In der Zweitlinientherapie stehen ebenfalls TKIs und der mTOR-Inhibitor Everolimus zur Verfügung.
Cabozantinib sehr effektiv durch dreifachen Wirkungsmechanismus
In der Phase-III-Zulassungsstudie METEOR wurde Cabozantinib bei Patienten mit fortgeschrittenem RCC mit dem mTOR-Inhibitor Everolimus verglichen. Bei den Patienten hatte mindestens eine vorangegangene VEGFR-TKI-Therapie versagt. Es zeigte sich eine Überlegenheit von Cabozantinib in allen drei Wirksamkeitsendpunkten, nämlich im primären Endpunkt, dem progressionsfreien Überleben (PFS; 7,4 vs. 3,9 Monate), dem Gesamtüberleben (OS; 21,4 vs. 16,5 Monate, Abb. 1) und der Gesamtansprechrate (ORR; 24% vs. 4%) [2]. Die Vorteile hinsichtlich OS und PFS zeigten sich in allen untersuchten Subgruppen: Sie waren unabhängig von der Dauer oder Zahl vorangegangener TKI-Therapien, dem Vorliegen von Viszeral- oder Knochenmetastasen oder dem Motzer-Risiko-Score. Offenbar ist durch das neue Wirkungsprinzip eine Überwindung von Resistenzen gegen VEGF-TKI möglich geworden.

Abb. 1. In der Meteor-Studie lebten die Patienten, die in der Zweitlinientherapie des fortgeschrittenen Nierenzellkarzinoms Cabozantinib bekommen hatten, im Median signifikant länger als die im Everolimus-Arm (mod. nach [2])
Einsatz auch schon in der Erstlinientherapie
In der Phase-II-Studie CABOSUN führte Cabozantinib im Vergleich zu Sunitinib in der Erstlinienbehandlung von Patienten mit RCC mit mittlerem und schlechtem Risiko zu einem signifikant längeren PFS (8,6 vs. 5,3 Monate; HR =0,48; p=0 ,0008) [1] (Abb. 2).
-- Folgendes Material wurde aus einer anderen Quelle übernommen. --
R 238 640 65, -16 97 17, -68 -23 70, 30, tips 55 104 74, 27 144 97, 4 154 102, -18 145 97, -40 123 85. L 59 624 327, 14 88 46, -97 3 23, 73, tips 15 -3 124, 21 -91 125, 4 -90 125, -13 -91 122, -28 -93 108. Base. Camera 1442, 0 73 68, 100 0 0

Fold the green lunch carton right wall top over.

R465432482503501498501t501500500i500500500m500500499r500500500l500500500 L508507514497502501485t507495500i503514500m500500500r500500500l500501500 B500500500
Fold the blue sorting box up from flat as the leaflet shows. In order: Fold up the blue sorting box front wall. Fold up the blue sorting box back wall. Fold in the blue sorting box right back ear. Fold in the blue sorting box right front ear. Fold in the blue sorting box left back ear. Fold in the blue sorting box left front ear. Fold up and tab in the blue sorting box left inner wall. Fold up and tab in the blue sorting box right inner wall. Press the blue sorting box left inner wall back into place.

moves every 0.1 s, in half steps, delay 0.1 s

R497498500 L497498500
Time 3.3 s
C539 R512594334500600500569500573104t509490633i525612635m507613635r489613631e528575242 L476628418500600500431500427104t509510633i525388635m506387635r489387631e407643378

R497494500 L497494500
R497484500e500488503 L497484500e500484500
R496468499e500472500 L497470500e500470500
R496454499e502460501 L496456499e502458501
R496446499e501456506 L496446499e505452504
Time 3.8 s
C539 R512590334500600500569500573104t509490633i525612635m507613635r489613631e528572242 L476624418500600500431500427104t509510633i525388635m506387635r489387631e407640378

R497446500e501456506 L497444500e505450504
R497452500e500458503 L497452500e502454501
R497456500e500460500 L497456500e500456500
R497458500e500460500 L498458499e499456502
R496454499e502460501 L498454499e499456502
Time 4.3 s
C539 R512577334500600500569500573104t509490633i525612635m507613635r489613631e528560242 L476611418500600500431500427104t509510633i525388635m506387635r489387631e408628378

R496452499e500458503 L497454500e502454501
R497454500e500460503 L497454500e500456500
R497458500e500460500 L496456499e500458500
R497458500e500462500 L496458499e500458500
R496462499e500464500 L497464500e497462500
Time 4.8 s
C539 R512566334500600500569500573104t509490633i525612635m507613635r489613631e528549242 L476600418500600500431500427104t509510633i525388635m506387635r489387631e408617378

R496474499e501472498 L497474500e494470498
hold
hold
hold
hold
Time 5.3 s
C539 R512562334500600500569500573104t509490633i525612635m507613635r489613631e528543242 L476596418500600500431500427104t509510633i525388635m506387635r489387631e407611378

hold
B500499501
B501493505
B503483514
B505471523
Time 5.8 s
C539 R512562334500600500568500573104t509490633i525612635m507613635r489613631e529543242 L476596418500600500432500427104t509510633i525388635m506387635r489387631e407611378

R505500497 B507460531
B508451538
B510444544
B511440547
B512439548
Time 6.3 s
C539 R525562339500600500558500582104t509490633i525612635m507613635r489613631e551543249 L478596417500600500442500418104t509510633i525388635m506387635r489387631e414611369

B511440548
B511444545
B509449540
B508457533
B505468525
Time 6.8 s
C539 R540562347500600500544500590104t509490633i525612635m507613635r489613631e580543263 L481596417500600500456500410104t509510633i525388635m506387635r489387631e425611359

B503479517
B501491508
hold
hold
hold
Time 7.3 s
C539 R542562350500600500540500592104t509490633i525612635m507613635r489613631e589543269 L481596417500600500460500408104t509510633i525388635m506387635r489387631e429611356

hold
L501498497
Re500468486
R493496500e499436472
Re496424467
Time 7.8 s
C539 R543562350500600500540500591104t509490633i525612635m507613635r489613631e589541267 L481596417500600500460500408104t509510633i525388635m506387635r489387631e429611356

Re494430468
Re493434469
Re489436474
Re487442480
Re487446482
Auch hier zeigten sich die Vorteile in allen Subgruppen, inklusive Patienten mit Knochenmetastasen. Die amerikanische Zulassungsbehörde FDA ließ den Wirkstoff bereits im Dezember 2017 für die Erstlinientherapie zu. Die EAU (European Association of Urology) nahm Cabozantinib als eine Option zur RCC-Erstlinientherapie von Patienten mit mittlerer und ungünstiger Prognose in ihre Leitlinien auf.

Abb. 2. In der Erstlinientherapie des fortgeschrittenen RCC führte in der CABOSUN-Studie eine Therapie mit Cabozantinib im Vergleich zu Sunitinib zu einem signifikant längeren medianen progressionsfreien Überleben bei RCC-Patienten mit mittlerer und ungünstiger Prognose (mod. nach [1]).
Quelle
Priv.-Doz. Dr. Carsten Grüllich, Heidelberg, Dr. Philipp Ivanyi, Hannover, Pressegespräch „Behandlung des mRCC im Dialog“ veranstaltet von Ipsen Pharma GmbH im Rahmen des DKK 2018, Berlin, 23. Februar 2018.
Literatur
1. Choueiri TK, et al. ESMO Congress 2017, Poster LBA38.
2. Choueiri TK, et al. Lancet Oncol 2016;17:917–27.